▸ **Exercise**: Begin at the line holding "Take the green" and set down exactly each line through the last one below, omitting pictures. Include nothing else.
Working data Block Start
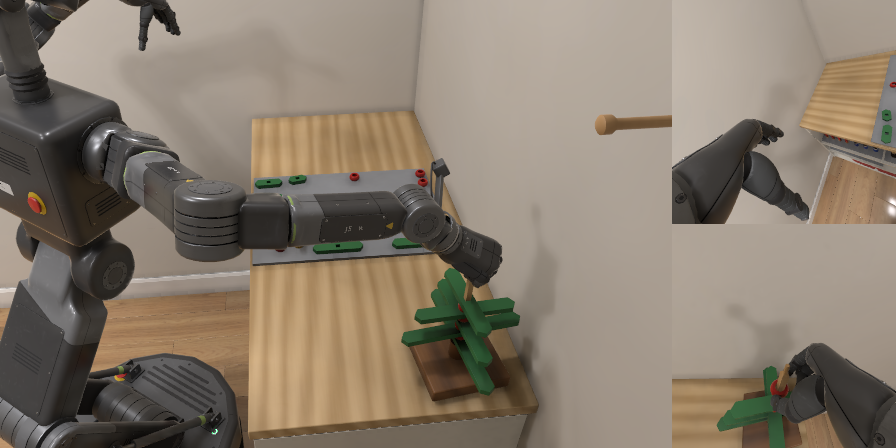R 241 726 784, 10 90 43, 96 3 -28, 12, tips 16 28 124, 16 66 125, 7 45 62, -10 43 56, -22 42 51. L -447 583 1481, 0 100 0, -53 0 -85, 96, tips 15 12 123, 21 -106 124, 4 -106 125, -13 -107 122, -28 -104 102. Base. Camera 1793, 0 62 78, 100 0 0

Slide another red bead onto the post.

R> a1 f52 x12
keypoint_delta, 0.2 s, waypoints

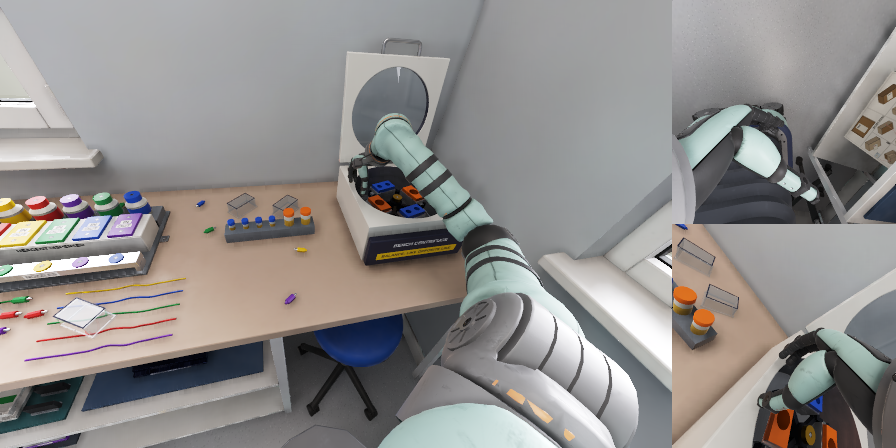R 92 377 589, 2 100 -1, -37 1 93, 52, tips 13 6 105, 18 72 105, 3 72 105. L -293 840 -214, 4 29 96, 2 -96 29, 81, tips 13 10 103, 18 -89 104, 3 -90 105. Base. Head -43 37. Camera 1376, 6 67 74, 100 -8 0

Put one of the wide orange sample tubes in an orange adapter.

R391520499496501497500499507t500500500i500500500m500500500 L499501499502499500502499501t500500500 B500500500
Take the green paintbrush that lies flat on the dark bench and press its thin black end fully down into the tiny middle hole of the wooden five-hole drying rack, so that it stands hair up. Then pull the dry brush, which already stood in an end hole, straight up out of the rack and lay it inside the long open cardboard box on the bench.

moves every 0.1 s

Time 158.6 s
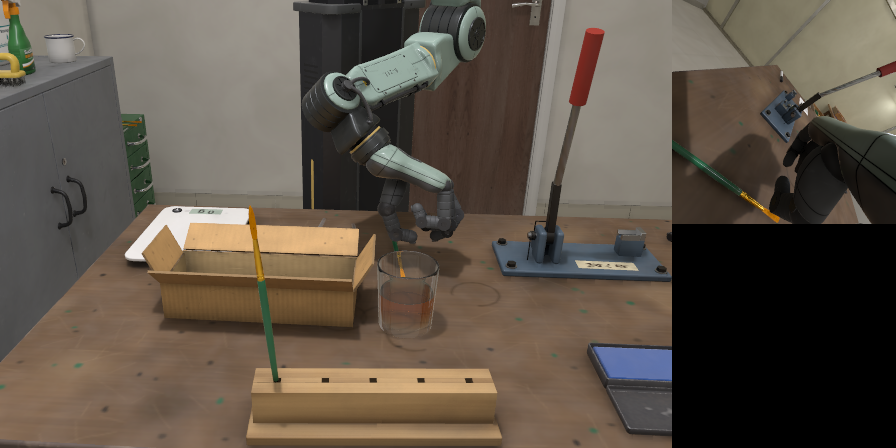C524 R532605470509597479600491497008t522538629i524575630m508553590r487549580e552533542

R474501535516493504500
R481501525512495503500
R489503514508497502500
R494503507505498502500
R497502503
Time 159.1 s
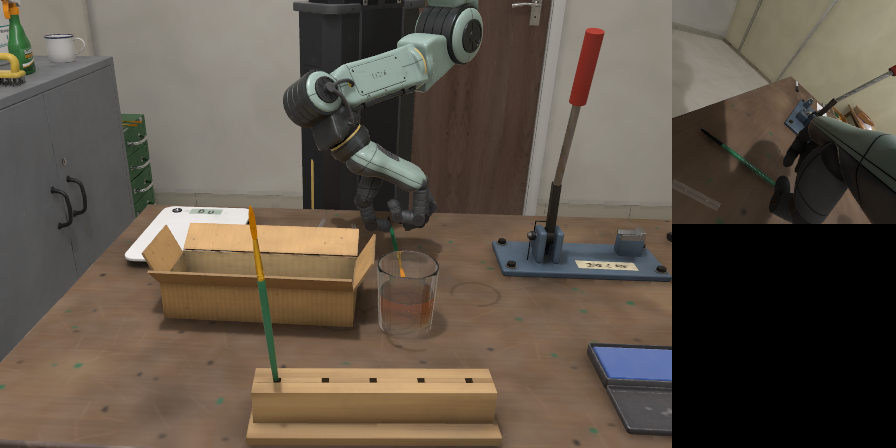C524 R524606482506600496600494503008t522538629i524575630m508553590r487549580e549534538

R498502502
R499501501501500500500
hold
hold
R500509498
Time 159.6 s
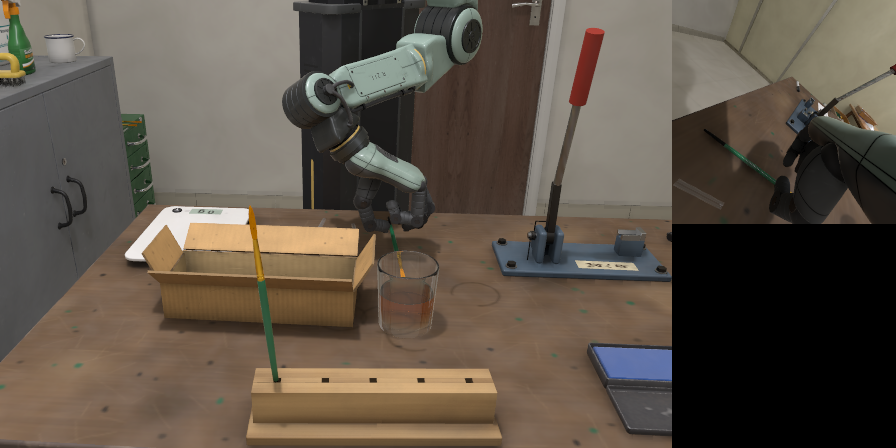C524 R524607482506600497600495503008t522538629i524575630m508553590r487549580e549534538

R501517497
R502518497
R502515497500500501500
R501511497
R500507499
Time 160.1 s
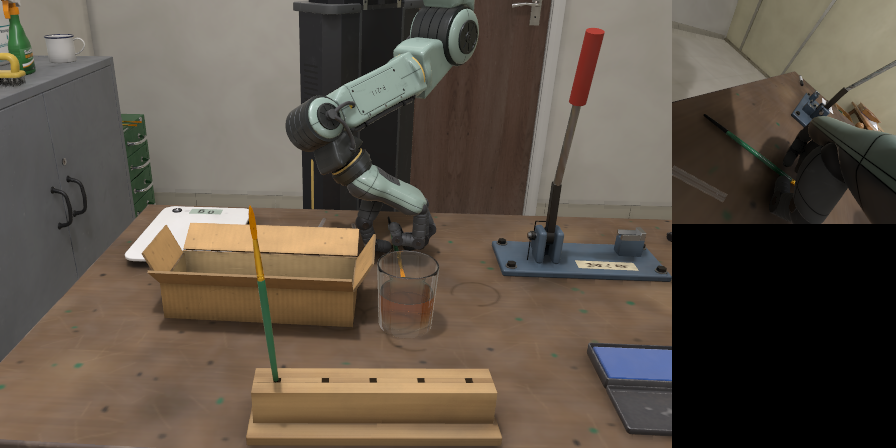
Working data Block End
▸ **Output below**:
Take the green paintbrush that lies flat on the dark bench and press its thin black end fully down into the tiny middle hole of the wooden five-hole drying rack, so that it stands hair up. Then pull the dry brush, which already stood in an end hole, straight up out of the rack and lay it inside the long open cardboard box on the bench.

moves every 0.1 s

Time 158.6 s
C524 R532605470509597479600491497008t522538629i524575630m508553590r487549580e552533542

R474501535516493504500
R481501525512495503500
R489503514508497502500
R494503507505498502500
R497502503
Time 159.1 s
C524 R524606482506600496600494503008t522538629i524575630m508553590r487549580e549534538

R498502502
R499501501501500500500
hold
hold
R500509498
Time 159.6 s
C524 R524607482506600497600495503008t522538629i524575630m508553590r487549580e549534538

R501517497
R502518497
R502515497500500501500
R501511497
R500507499
Time 160.1 s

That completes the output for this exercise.